String Matching
Problem Overview
| Attribute | Value |
|---|---|
| Difficulty | Easy |
| Category | String Algorithms |
| Time Limit | 1 second |
| Key Technique | KMP Algorithm / Z-Algorithm |
| CSES Link | String Matching |
Learning Goals
After solving this problem, you will be able to:
- Understand the string matching problem and its linear-time solutions
- Build and utilize the LPS (Longest Proper Prefix Suffix) array in KMP
- Implement the Z-algorithm as an alternative approach
- Recognize when to apply pattern matching algorithms
Problem Statement
Problem: Given a text string and a pattern string, count the number of positions where the pattern occurs in the text.
Input:
- Line 1: Text string
- Line 2: Pattern string
Output:
- Print the number of occurrences of the pattern in the text
Constraints:
-
1 <= text , pattern <= 10^6 - Both strings contain only lowercase English letters (a-z)
Example
Input:
saippuakauppias
pp
Output:
2
Explanation: The pattern “pp” occurs at positions 3 and 10 (0-indexed) in “saippuakauppias”:
- Position 3: saippuakauppias
- Position 10: saippuakauppias
Intuition: How to Think About This Problem
Pattern Recognition
Key Question: How can we avoid re-comparing characters we have already seen?

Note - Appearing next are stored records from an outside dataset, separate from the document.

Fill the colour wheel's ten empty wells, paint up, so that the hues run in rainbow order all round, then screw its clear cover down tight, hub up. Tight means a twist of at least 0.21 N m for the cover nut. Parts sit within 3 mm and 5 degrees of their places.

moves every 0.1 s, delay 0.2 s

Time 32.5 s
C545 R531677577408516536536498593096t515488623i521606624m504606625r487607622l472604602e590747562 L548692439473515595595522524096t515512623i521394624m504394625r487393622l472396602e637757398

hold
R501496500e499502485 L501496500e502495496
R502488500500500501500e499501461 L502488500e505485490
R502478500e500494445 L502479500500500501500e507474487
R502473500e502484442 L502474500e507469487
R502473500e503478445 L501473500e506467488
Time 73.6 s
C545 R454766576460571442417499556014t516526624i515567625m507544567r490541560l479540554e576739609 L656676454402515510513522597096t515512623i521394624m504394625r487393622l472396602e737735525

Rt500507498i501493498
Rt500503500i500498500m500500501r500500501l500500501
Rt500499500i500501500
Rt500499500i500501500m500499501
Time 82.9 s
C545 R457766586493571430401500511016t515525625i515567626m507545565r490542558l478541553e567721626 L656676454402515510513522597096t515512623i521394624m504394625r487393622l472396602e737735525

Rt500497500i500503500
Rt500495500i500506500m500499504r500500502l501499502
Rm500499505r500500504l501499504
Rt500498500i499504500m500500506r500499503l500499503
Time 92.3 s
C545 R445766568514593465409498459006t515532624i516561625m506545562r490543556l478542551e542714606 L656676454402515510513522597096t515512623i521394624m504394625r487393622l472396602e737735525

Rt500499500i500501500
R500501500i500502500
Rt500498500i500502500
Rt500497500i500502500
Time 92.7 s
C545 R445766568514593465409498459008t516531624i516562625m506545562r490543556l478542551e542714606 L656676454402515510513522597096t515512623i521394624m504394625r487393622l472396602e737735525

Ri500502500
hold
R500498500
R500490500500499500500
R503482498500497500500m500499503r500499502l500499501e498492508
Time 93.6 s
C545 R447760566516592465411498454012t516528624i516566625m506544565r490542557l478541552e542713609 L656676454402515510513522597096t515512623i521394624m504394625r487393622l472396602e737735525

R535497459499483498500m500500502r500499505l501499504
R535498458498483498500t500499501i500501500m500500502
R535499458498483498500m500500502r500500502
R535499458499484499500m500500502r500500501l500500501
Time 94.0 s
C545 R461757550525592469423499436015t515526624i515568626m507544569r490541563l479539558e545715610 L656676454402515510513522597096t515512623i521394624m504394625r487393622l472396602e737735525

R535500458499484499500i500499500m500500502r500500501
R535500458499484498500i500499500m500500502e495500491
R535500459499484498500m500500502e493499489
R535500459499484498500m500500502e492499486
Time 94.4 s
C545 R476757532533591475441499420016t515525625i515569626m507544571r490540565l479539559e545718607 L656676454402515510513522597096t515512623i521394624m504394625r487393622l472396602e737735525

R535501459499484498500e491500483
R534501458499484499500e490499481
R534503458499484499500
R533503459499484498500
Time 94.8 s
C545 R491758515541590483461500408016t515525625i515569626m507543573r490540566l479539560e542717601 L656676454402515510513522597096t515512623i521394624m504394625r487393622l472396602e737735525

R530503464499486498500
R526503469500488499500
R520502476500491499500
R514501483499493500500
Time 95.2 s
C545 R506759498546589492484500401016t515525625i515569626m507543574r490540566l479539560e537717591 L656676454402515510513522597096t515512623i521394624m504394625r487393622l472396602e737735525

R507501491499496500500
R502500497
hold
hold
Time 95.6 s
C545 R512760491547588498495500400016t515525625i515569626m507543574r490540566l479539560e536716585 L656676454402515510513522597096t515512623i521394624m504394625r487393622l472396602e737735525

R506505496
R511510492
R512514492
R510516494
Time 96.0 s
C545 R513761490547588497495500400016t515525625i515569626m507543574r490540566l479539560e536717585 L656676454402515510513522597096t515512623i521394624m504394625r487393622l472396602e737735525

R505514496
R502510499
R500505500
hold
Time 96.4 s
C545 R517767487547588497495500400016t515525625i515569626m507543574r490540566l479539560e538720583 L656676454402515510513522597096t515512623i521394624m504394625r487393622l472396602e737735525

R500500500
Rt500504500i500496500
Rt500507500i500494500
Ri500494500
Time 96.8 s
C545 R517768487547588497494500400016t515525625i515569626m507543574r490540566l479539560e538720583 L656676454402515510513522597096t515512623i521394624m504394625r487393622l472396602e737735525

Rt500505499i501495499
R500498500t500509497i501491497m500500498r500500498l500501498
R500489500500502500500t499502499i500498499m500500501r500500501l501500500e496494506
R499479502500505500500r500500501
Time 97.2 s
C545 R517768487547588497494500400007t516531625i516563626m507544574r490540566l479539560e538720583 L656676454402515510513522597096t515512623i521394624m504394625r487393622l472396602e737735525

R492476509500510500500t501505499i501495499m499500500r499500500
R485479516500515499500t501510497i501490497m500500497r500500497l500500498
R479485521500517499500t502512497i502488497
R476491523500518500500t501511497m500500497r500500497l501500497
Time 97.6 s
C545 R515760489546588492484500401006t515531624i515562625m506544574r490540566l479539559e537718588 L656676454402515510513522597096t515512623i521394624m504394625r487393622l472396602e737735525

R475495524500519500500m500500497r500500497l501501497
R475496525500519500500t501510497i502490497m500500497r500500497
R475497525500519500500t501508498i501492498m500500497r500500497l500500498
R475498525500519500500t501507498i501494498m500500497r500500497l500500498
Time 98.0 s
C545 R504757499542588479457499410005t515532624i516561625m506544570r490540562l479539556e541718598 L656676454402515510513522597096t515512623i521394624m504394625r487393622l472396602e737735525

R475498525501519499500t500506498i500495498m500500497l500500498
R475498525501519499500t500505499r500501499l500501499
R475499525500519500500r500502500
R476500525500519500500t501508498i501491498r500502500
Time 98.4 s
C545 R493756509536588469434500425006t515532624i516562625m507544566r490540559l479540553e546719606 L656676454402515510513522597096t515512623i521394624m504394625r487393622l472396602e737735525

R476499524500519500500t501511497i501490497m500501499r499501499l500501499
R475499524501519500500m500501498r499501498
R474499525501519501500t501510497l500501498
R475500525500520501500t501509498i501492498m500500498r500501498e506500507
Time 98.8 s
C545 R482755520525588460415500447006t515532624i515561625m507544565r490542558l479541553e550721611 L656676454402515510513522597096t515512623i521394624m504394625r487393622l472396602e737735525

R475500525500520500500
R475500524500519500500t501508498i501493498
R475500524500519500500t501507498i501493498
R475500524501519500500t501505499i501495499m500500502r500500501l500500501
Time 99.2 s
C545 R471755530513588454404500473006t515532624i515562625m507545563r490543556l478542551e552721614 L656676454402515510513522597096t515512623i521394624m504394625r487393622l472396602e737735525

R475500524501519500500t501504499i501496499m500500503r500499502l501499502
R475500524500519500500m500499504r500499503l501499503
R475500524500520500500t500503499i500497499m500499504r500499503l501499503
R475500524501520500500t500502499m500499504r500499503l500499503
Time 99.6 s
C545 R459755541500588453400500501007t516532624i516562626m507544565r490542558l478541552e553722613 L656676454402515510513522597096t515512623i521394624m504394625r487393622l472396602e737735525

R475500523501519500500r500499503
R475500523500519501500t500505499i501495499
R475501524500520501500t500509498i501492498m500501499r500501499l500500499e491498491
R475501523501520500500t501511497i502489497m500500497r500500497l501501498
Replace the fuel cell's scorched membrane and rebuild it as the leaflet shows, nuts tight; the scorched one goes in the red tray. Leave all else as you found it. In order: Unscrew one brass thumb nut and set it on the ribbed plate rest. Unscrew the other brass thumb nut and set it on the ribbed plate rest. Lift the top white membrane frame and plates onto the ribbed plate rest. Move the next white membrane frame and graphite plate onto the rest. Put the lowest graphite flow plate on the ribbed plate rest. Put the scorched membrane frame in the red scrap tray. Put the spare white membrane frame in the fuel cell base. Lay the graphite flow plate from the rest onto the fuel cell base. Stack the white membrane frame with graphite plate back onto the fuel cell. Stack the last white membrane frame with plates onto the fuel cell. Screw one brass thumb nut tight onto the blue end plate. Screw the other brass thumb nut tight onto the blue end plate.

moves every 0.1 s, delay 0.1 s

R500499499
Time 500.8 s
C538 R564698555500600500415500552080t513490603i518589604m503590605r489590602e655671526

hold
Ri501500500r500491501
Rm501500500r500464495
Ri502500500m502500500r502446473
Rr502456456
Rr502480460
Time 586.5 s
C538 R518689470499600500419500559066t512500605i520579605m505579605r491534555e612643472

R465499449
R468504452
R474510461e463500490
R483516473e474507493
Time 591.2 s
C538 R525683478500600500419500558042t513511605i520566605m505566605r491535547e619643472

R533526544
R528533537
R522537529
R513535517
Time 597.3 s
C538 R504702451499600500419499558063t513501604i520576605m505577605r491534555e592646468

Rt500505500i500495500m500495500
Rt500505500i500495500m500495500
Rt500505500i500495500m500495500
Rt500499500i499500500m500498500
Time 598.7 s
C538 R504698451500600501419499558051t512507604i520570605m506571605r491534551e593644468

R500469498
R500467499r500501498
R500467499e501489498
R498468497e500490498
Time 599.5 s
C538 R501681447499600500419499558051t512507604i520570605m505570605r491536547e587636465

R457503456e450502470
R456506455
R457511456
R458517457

The naive approach compares the pattern at every position, leading to O(n * m) time. The key insight is that when a mismatch occurs, the characters we have already matched contain information about where the next potential match could start.
Breaking Down the Problem
- What are we looking for? All positions where the pattern matches the text
- What information do we have? The text and pattern strings
- What’s the relationship between input and output? Count overlapping occurrences
Analogies
Think of this problem like searching for a word in a book. Instead of starting fresh after each failed attempt, you remember what you have already read to skip ahead intelligently.
Solution 1: Brute Force
Idea
Try to match the pattern at every possible starting position in the text.
Algorithm
- For each position i from 0 to n-m
- Compare pattern with text[i:i+m] character by character
- If all characters match, increment the count
Code
def solve_brute_force(text, pattern):
"""
Brute force solution - check every position.
Time: O(n * m)
Space: O(1)
"""
n, m = len(text), len(pattern)
count = 0
for i in range(n - m + 1):
match = True
for j in range(m):
if text[i + j] != pattern[j]:
match = False
break
if match:
count += 1
return count
Complexity
| Metric | Value | Explanation |
|---|---|---|
| Time | O(n * m) | For each of n-m+1 positions, compare up to m characters |
| Space | O(1) | Only counters and loop variables |
Why This Works (But Is Slow)
Correctness is guaranteed because we check every possible position. However, when pattern has repeated characters (like “aaa”), we waste time re-comparing characters we have already seen.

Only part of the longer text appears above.